All developers were, at one time, forced to use fairly chunky pixel art in their games due to technological restrictions. Chances are, were the technology available, Mega Man would have looked more like Mega Man 8. Back then, pixel art wasn't a stylistic choice at all. It was how games looked. And back then, Mega Man games looked good, both artistically and in terms of graphical power.Now the world of game graphics has opened up significantly. You can make a game that looks as much like a cartoon as Dragon's Lair did -- and have it be an actual game! Or you can go down the route of most developers, and try to make the most realistic-looking 3D game you can. Even hobbyists can make games in much higher resolutions than Mega Man ever had on the NES. So that means that 256x240, 8-bit pixel art is obsolete, right?
Technologically, maybe. In terms of art, quite the opposite. Now that games don't have to have big, jagged pixels, doing so is a stylistic choice. Generally, companies don't design games to intentionally look ugly. Thus, Capcom thought that Mega Man 9's NES style would look good. And they were right.

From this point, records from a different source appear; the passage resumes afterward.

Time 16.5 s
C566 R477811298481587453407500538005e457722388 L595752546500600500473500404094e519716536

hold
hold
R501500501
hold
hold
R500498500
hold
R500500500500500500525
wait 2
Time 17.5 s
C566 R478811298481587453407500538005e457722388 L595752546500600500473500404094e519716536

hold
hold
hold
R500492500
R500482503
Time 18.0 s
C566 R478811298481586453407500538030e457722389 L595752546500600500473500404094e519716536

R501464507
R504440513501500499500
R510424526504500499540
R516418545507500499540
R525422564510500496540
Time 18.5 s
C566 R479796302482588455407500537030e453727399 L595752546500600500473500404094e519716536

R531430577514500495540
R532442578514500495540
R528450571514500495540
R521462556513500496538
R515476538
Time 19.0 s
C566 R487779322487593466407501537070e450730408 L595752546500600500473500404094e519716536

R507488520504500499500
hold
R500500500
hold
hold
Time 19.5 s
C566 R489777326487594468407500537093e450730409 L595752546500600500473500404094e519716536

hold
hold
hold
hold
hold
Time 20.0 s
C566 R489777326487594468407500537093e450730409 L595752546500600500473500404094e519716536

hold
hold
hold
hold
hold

Gamers have, for too long, associated graphical technology with aesthetics -- something has to have very new graphics to look good. Capcom has turned that on its head by accepting NES-esque graphics as a perfectly viable art style for 2008. They've acknowledged that pixel art can look good -- that there is a reason to use it other than hardware constraints. Gamers have known this forever, but this is a great deal more progressive for a developer than even the most high-resolution, high-polygon 3D engine. And it's a bold move that should resonate with Wii gamers, who have been having to put up with the best 3D engines developers can put together on a tiny budget. Why not use that same budget to make something that looks cool?

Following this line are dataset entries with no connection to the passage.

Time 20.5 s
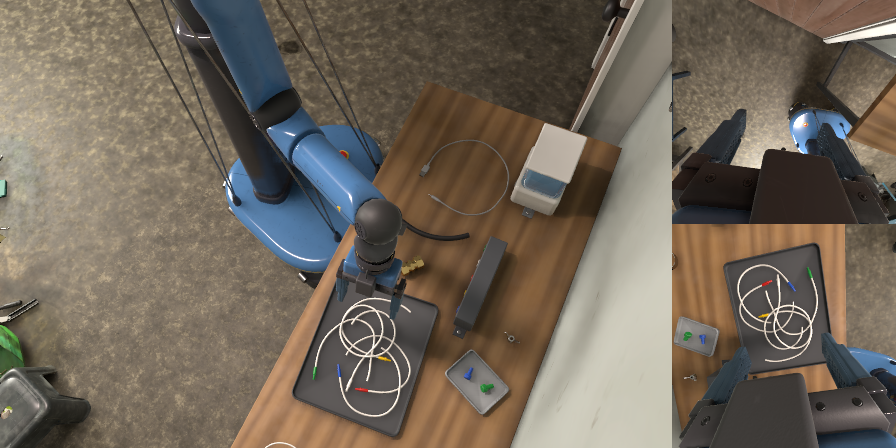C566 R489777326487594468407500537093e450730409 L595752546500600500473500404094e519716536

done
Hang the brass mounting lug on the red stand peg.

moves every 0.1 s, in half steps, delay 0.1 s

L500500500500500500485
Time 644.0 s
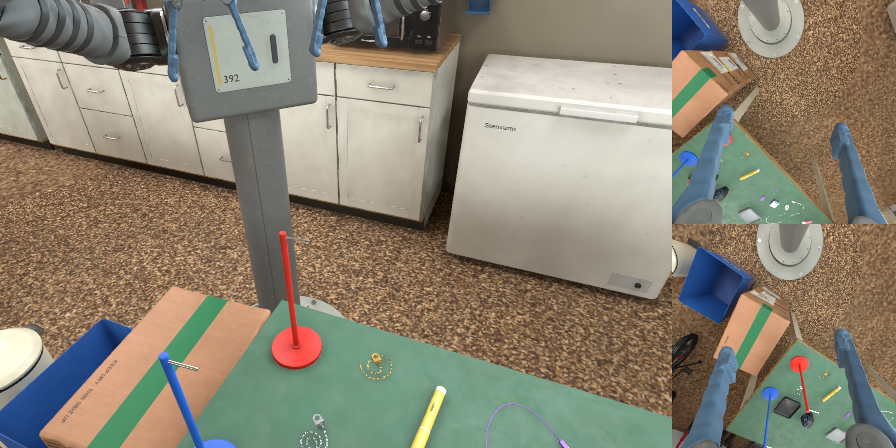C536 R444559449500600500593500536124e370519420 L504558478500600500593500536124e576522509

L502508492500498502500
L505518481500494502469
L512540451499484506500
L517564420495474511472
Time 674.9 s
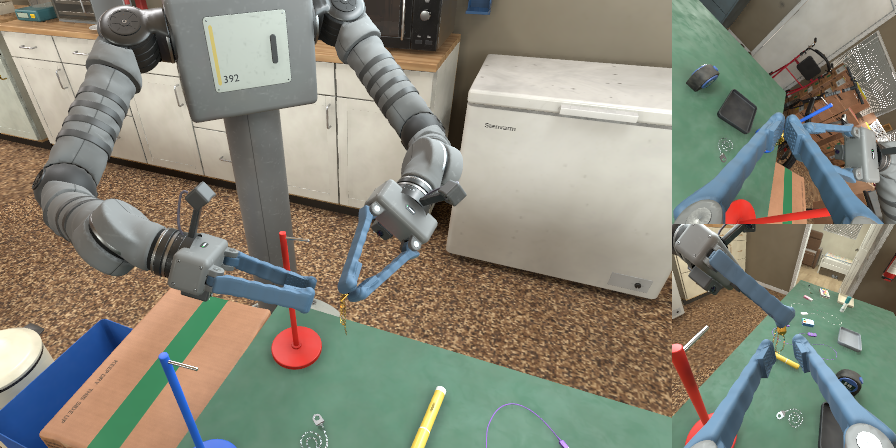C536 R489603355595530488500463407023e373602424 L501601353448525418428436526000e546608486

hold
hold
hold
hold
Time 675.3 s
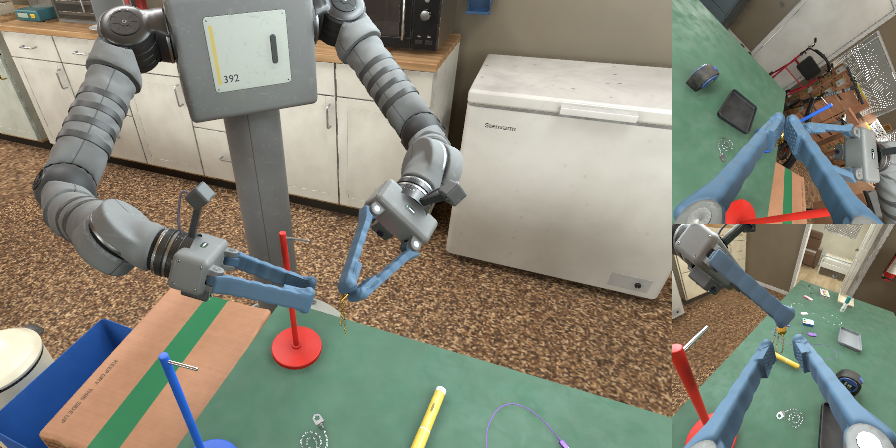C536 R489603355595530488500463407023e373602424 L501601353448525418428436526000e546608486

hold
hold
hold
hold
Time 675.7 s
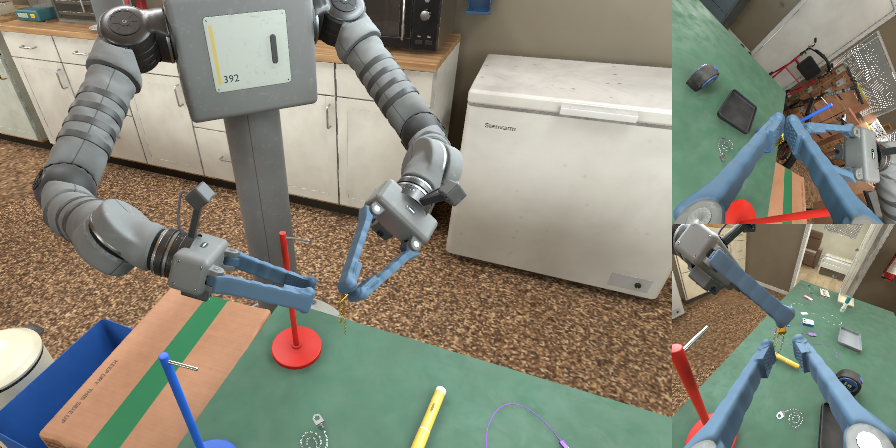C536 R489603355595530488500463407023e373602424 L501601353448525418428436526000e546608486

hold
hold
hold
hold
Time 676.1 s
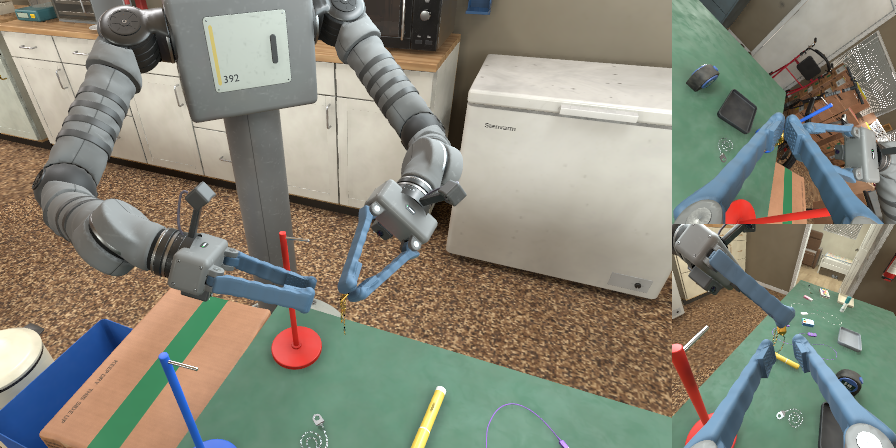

For that matter, using pixel art at a lower budget enables companies to make more 2D games. Games are far too expensive to make now, and if a game as great as Mega Man 9 can be made cheaply, it may encourage other developers to go the same route and revive wonderful, but lost, game series.
Even though there's less detail and a lower cost, Mega Man 9 shouldn't be seen as the easy way. Capcom and Inticreates had to make new environments and sprites that could stand side by side with the other NES games. They had to make a game that looked convincingly like an 8-bit Mega Man game rather than an imitation. That takes considerable talent in skills that are mostly lost to big developers. And I think most people, regardless of what they think about Mega Man 9, can recognize that they succeeded in that effort.